For ten years Chopin lived there in elegant seclusion, teaching and composing. But the great romance faded into friendship, and when the Revolution came in 1848 Chopin fled to England.
Though desperately ill he was forced to give public recitals to earn a living, but in 1849 he returned to Paris, where he succumbed to the sickness that had plagued him for so many years.
Now I am listening to Chopin’s prelude in E minor, Opus 28, No.4, which clearly derives from a melancholy train of thought. Its sad slow melody unfolds above the heavy desolate plod of accompanying chords.
For this reason it transcribed easily for organ, and was eminently suitable music for a funeral. As such it was played during his own funeral service in the Madeleine Church, Paris in October 1849, together with music from Mozart’s Requim.
Watching and listening from whatever vantage point his spirit might now have had, this fact alone, apart from the release from his suffering, must have been very pleasing.
But he did have moments of sheer joy when he composed solo piano music for 52 Mazurkas. These are the traditional dances of Poland, and though usually in a medium paced form, Chopin’s Mazurka’s were often much faster.

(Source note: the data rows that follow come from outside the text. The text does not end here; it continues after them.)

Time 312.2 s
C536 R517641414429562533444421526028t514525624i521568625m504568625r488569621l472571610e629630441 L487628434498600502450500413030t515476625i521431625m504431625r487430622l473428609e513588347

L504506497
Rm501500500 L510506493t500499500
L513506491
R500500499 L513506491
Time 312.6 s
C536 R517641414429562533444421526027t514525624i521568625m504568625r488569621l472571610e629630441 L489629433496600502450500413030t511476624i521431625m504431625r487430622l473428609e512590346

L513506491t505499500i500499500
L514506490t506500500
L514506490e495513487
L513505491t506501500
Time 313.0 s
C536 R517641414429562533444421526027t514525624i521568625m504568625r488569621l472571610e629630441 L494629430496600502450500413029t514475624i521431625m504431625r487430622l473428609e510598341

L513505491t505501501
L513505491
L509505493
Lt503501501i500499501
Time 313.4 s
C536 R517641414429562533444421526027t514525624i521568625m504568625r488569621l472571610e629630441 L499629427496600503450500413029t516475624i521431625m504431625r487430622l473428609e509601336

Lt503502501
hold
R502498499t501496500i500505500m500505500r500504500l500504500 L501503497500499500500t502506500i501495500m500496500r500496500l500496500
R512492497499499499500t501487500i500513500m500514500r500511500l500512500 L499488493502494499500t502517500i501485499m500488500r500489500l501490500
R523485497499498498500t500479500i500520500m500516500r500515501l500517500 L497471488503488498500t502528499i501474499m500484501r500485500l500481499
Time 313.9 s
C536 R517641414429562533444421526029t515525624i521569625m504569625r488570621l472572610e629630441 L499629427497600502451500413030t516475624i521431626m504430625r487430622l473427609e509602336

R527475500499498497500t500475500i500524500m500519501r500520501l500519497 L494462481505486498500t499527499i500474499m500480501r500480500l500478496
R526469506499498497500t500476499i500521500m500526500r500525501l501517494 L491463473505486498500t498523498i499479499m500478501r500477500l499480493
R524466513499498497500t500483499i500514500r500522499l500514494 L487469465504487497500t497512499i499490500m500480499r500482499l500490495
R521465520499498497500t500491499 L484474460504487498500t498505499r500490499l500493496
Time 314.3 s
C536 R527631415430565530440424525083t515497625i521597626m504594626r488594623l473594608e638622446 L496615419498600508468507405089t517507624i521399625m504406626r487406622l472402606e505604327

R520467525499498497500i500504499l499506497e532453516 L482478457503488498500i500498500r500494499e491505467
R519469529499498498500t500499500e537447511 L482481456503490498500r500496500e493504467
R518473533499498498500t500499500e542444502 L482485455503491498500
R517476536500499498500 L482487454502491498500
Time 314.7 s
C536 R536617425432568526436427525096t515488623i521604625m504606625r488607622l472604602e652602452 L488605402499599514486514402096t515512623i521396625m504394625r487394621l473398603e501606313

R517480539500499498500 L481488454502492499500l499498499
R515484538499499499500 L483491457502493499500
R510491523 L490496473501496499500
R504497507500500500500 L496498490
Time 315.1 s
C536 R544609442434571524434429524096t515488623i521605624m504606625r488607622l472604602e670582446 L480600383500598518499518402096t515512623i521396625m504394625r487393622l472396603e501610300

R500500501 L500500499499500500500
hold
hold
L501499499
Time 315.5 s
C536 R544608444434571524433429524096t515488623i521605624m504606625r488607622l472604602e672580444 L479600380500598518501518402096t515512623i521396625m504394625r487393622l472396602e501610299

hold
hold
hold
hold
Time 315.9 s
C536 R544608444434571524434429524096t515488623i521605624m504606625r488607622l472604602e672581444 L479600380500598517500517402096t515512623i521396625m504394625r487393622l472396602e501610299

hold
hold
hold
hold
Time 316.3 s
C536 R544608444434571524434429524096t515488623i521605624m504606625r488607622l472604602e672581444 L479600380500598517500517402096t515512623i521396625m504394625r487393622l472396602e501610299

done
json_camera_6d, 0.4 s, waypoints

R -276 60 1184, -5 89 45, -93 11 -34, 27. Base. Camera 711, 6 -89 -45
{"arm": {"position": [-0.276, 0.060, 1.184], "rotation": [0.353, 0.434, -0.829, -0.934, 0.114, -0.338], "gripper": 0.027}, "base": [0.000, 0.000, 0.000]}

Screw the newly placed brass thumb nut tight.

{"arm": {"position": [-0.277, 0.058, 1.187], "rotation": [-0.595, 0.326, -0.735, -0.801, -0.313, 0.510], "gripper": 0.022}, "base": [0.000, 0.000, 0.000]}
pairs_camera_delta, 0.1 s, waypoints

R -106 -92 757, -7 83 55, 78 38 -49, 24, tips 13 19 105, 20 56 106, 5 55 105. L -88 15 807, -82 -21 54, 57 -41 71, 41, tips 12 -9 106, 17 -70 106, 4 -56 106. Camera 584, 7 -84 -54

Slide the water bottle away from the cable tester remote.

No other great composer concentrated so exclusively on one instrument as Chopin did on the piano. Moreover, most of his output for the piano was confined to relatively short pieces.
But within these limits, Chopin poured out a steady stream of wonderful inspired music – passionate, stormy, happy, sad, dreamily reflective, and rich in melody. At the same time, his music is always perfectly judged in terms of form and technical style.
Two things shaped the course of music through the Romantic Period of the 19th century. One was the growth of the orchestra. The other the development of the piano into an instrument whose variety of tone set it apart from the harpsichord, and which began to resemble today’s concert grand.
Many composers of the period, Beethoven, Schumann, Mendelssohn and Liszt, regarded the piano as their favourite instrument. But nobody understood it better than Chopin. He could make the piano sound more truly romantic and poetic than anybody else. He also wrote for it more sympathetically than any other composer.
As a man, he may not have been as passionate, as revolutionary, or even as romantic as Hollywood would have us believe. But all these qualities, and more, are to be found in his music, the richest and most influential legacy to be left to the piano repertoire by any one composer in the history of music.